The Jurassic Park star can be seen opposite Woody Harrelson in Wilson, a film about a neurotic and brutally honest man, and Dern said she thinks it highlights how averse people can be to the truth.

She said: "It's really interesting to consider people's discomfort with the truth, and people's discomfort with a character who would get in their face and want to connect and yet there is comfort with conmen.

"That is really troubling. We are culturally more comfortable with a lie that we can somehow hang our hope on, than the reality of where we are and what we need to do as a community to affect change.

"They say 'There is no global warming!' but if we all make this an emergency and honour it together we might do something.

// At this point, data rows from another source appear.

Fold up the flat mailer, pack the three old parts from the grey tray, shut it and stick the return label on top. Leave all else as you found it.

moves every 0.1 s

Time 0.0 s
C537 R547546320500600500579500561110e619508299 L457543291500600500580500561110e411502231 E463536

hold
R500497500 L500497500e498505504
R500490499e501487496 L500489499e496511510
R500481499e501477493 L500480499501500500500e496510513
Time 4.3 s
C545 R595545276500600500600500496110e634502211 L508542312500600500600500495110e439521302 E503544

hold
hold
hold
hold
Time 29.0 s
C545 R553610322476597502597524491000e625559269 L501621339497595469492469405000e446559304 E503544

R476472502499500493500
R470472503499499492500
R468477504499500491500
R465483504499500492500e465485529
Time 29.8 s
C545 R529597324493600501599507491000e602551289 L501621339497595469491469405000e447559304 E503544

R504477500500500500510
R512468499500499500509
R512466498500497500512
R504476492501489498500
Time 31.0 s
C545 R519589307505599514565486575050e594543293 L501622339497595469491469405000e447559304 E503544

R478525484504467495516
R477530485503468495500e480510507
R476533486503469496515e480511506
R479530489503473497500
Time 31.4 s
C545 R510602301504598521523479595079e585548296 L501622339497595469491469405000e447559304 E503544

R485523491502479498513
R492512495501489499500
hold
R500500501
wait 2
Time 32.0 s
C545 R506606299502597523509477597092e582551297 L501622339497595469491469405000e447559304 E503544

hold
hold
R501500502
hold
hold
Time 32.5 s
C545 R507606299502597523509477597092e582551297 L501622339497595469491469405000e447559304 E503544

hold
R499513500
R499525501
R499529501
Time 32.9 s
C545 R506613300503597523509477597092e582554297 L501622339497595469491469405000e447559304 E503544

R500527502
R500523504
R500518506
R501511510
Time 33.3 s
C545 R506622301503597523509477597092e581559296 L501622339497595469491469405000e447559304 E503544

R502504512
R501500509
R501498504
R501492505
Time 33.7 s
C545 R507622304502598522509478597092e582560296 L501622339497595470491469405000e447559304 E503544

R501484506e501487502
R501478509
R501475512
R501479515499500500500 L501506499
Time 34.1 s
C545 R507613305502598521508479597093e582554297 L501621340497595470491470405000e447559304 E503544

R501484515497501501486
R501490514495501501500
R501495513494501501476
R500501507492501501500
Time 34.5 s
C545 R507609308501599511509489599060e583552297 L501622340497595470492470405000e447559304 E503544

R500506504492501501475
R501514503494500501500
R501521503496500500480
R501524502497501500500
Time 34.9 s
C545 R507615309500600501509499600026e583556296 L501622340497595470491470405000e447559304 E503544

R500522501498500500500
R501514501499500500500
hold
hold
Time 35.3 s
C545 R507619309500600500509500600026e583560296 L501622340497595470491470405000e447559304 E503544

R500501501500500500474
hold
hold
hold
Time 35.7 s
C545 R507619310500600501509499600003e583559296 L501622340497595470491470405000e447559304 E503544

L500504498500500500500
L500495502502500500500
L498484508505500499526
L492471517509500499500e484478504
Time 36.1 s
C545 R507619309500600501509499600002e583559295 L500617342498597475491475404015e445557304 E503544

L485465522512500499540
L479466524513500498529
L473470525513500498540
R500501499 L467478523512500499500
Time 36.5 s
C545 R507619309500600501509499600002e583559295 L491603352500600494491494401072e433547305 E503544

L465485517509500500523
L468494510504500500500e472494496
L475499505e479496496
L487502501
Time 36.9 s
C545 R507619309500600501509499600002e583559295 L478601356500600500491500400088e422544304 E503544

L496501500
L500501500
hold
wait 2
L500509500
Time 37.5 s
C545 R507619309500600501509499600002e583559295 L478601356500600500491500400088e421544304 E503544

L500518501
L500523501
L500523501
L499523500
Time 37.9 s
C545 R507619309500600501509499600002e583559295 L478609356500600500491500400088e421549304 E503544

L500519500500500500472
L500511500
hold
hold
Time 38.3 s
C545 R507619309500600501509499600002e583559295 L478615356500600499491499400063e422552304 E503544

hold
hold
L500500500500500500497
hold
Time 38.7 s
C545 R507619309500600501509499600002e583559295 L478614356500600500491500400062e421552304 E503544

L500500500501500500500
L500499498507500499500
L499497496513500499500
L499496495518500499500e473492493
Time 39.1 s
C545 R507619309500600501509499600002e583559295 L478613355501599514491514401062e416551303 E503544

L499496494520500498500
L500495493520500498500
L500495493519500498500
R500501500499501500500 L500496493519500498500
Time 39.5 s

"Those are two different ways and somebody like Wilson would be in our face about it. Even if I have to be shamed. If I'm at Disneyland and throwing away my kid's plastic drink I want Wilson to be like 'What are you doing? Put that in the recycling bin'. I like that. I don't want to hear 'Don't worry about it, the more consumerism the better'.

"It's how you want to live your life. The more Wilsons we get the better off we may be."

Harrelson, who is returning to comedy after dramatic turns in projects such as True Detective, LBJ and the Now You See Me films, hit out at President Donald Trump, adding: "In politics you do get lied to quite a lot and there does seem to be a certain degree of comfort with this lie.

"We get comfortable with conmen and, let's face it, politicians are just businessmen working for bigger businessmen, and if you don't have a lot of money you are not being represented.

"The fact there are all these people who think our president is representing the common man, I mean come on, give me a break.

"Most people don't know that in Vietnam we killed two million people, mostly civilians, and in Korea four million people, where is our apology for that?

"Millions of native Americans died when we first conquered this land, what we did in terms of slavery ... we built this country on the backs and blood and bones of so many dispossessed people and we are comfortable with the lie of this beautiful nation.

"What about what the underbelly is? Lets look at how it really formed."

Harrelson said playing such a truthful character removed his own filters, which often made others uncomfortable.

He said: "I already have less filter than I should but playing him there really is no filter.

"I did notice I was doing that quite a bit when we were shooting and even a little while after when I couldn't shake it. You can feel the uncomfortableness."

:: Wilson is released in UK cinemas today.